L’écriture comme processus de création

Hommage à Marcel Duchamp, Toulouse, © NJ 2018

 

1. Le processus est une histoire longue

Dans son étymologie, le « processus » nous donne « procédure », et aussi « progrès » et « progression ». L’étymologie nous permet de comprendre quelle trajectoire les mots ont parcouru avant d’être employé, mais elle permet aussi de pointer l’origine ou la racine qui est toujours présente. L’anthropologue anglais Tim Ingold utilise beaucoup cette démarche.

Dans le processus, il y a cette idée que l’on part d’un point pour arriver à un autre point, distant, et qu’il faut du temps pour y arriver.
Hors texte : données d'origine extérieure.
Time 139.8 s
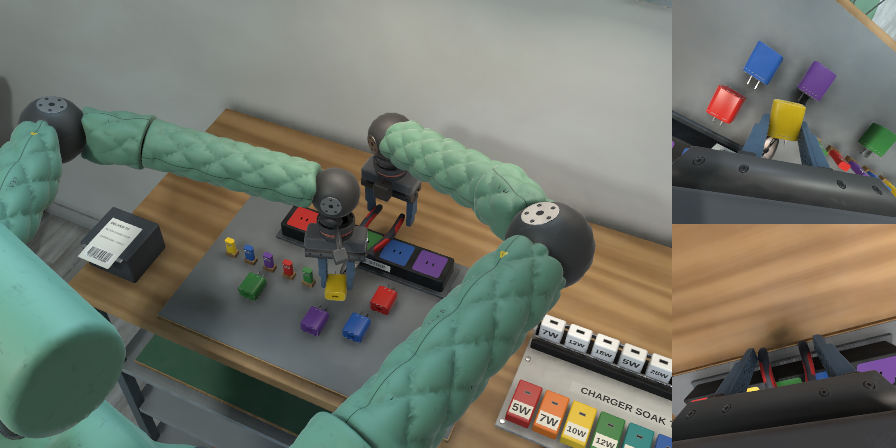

La notion de temps est essentielle dans le processus. Non seulement elle est essentielle, mais chacun va la vivre à son propre rythme. Cela renvoie à la notion d’aptitudes qui, selon chacune et chacun sera différente.

Par prolongement, nous avons aussi : « Croissance », « développement », « extension », avec par exemple, le processus de développement d’une plante, d’un arbre. Et entre la graine de haricot et celle de l’érable, ou du chêne, le temps n’est pas le même. Ecrire une note ou un mémoire, ou une thèse n’est pas la même chose en terme de quantité et de durée, mais c’est suivre un même processus.

=> L’observation de la nature est un bon moyen pour comprendre cette notion de temps. On pourra lire avec intérêt le petit livre d’Elisée Reclus, Histoire d’un ruisseau.

Donc, le processus est un « Ensemble de phénomènes se déroulant dans le même ordre », dans le temps et dans un ordre prédéterminé pour reprendre la définition du Petit Robert.

On parle parfois de « processus irréversible », comme la dégénérescence, la maladie, la destruction d’un bien de consommation. Cela conduit à prévoir des étapes, comme dans une chaîne opératoire (fabrication d’un textile ou d’une maison).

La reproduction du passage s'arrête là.